At the Dartington Service Design Lab, we’ve been working with local authority children’s services to create 'learning labs'. These bring stakeholders together from across local systems – parents, practitioners, managers and senior leadership – to explore the dynamics at play in their systems, to co-design hypothetical or data-driven simulation models and to test and learn in an iterative, systemically informed way. It certainly does not provide ‘the answer’– but it does bring new rigour to identifying possible actions, and thinking through their consequences. This has been true for so many of the councils we’ve worked with, particularly in our Children in Care work with Stockton-on-Tees Borough Council, Derbyshire County Council, North Tyneside Council, and Blackpool council.

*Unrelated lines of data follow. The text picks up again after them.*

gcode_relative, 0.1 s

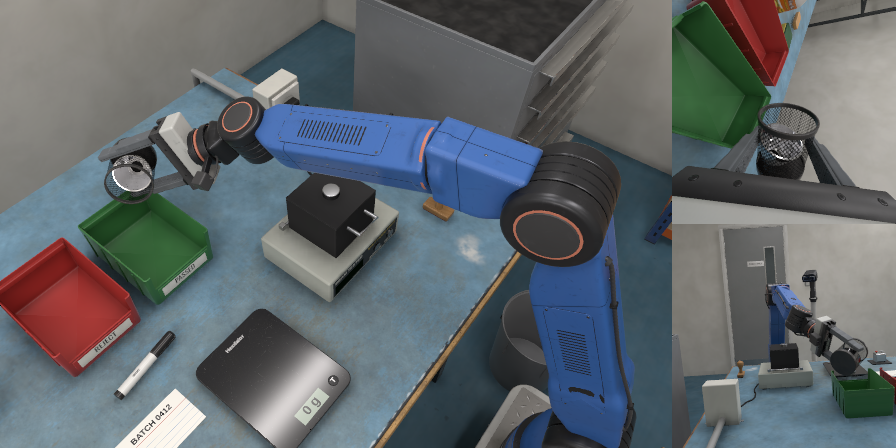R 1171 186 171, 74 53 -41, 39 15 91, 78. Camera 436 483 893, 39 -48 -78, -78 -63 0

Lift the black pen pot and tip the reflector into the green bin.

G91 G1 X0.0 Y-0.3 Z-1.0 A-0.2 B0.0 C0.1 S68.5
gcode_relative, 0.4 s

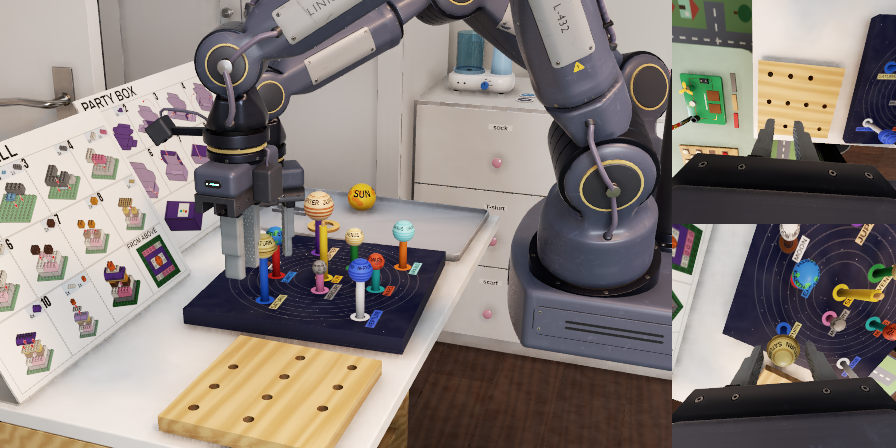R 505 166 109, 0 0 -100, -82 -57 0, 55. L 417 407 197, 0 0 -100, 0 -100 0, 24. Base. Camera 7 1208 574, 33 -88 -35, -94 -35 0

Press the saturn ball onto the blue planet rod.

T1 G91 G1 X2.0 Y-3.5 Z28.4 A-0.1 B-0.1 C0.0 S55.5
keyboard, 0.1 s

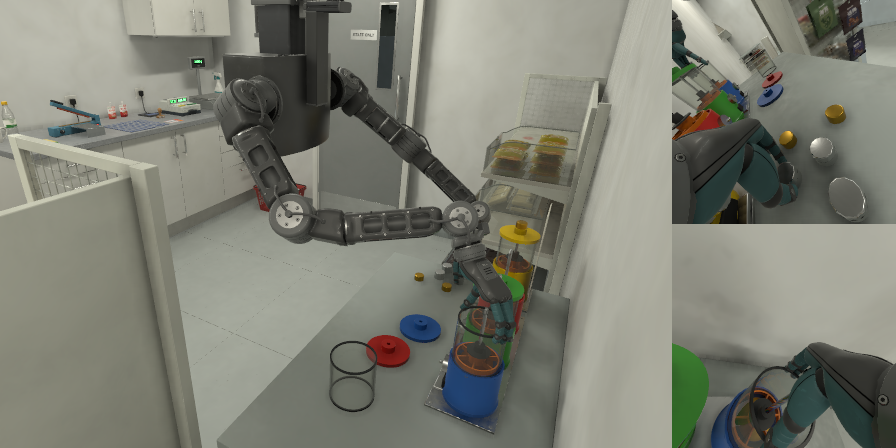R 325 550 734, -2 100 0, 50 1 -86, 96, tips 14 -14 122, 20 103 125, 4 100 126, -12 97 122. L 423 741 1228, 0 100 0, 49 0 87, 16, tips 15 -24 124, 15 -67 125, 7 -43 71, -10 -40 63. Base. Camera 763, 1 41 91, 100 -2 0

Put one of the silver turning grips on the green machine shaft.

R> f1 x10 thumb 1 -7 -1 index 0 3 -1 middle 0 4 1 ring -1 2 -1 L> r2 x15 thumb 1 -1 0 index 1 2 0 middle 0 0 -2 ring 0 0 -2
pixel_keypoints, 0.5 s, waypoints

We’ve found this way of working critically important in the context of scarce and stripped-back public systems. We also think that as the glimmer of light appears on the horizon, and more resource slowly starts re-entering our public systems, that we need to be just as careful and judicious in how we make our decisions and allocate resources. While certainly welcomed, an influx of resource to a system requires careful thought and planning, to avoid falling into avoidable traps. Systems thinking can help us more carefully consider how to rebuild or redesign, our public systems for the good of those that they serve.

[This blog was first published on themj.co.uk website December 18th, 2019]

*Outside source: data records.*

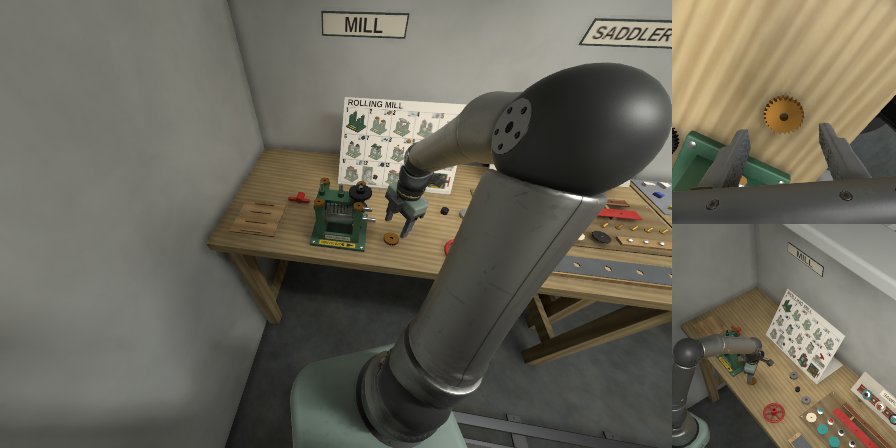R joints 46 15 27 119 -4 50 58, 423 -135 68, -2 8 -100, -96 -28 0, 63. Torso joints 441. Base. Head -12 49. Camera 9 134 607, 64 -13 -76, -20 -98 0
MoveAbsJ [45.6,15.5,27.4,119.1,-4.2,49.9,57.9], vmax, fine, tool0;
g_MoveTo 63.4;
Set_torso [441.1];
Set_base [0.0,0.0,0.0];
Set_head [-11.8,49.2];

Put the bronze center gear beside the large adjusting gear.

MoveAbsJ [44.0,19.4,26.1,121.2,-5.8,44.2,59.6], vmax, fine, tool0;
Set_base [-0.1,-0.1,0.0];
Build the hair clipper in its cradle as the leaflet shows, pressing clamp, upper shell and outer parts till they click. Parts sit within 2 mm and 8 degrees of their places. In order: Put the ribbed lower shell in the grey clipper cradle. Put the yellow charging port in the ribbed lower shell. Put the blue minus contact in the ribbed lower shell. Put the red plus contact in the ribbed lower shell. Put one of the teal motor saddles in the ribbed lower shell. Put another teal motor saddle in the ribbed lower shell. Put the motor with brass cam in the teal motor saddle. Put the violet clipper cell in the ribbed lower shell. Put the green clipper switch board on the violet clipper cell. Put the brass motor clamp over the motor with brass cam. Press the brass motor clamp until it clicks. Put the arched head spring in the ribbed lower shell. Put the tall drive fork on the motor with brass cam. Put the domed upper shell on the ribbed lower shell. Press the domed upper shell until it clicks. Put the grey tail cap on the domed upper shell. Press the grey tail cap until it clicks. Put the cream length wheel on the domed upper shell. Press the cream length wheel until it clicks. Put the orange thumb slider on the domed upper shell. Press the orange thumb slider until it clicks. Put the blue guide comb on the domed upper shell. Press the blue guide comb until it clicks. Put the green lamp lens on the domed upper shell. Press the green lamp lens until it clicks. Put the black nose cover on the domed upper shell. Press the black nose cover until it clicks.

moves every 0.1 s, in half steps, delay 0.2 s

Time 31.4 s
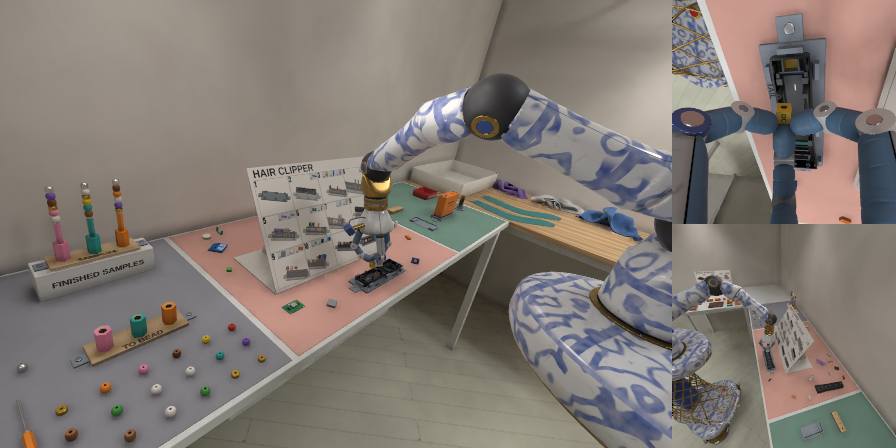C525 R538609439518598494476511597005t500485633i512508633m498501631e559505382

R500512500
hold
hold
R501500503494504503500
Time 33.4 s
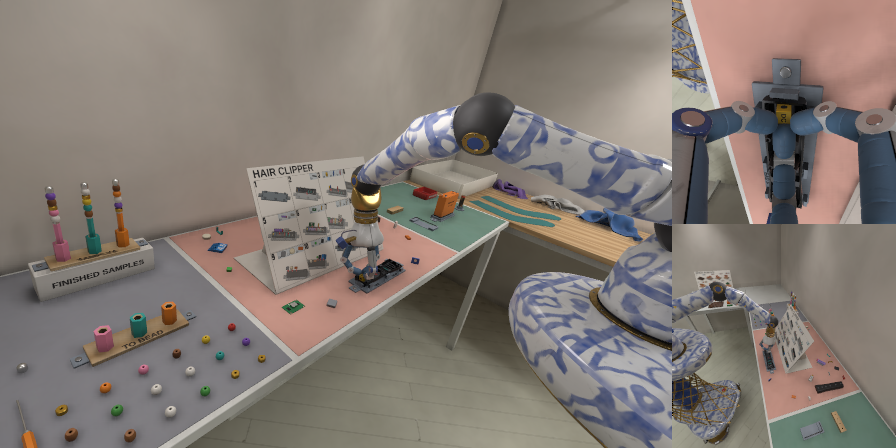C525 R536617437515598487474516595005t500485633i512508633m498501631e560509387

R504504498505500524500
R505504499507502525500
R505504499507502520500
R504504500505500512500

[1] For a further introduction and examples, read Daniel Kim: https://thesystemsthinker.com/wp-content/uploads/2016/03/Systems-Archetypes-I-TRSA01_pk.pdf

[2] https://www.instituteforgovernment.org.uk/publication/performance-tracker-2019/children-social-care

[3] Hammond P, ‘Budget 2018: Philip Hammond’s speech’, speech at the House of Commons, 29 October 2018.

[4] Association of Directors of Children’s Services, Research Report: Safeguarding pressures phase 6, Association of Directors of Children’s Services, 2018, p. 34

[5] Hobbs T, Morpeth L, Ellis D and Tobin K, Matching Children’s Needs and Services: A case of three circles, Dartington Service Design Lab, 2019.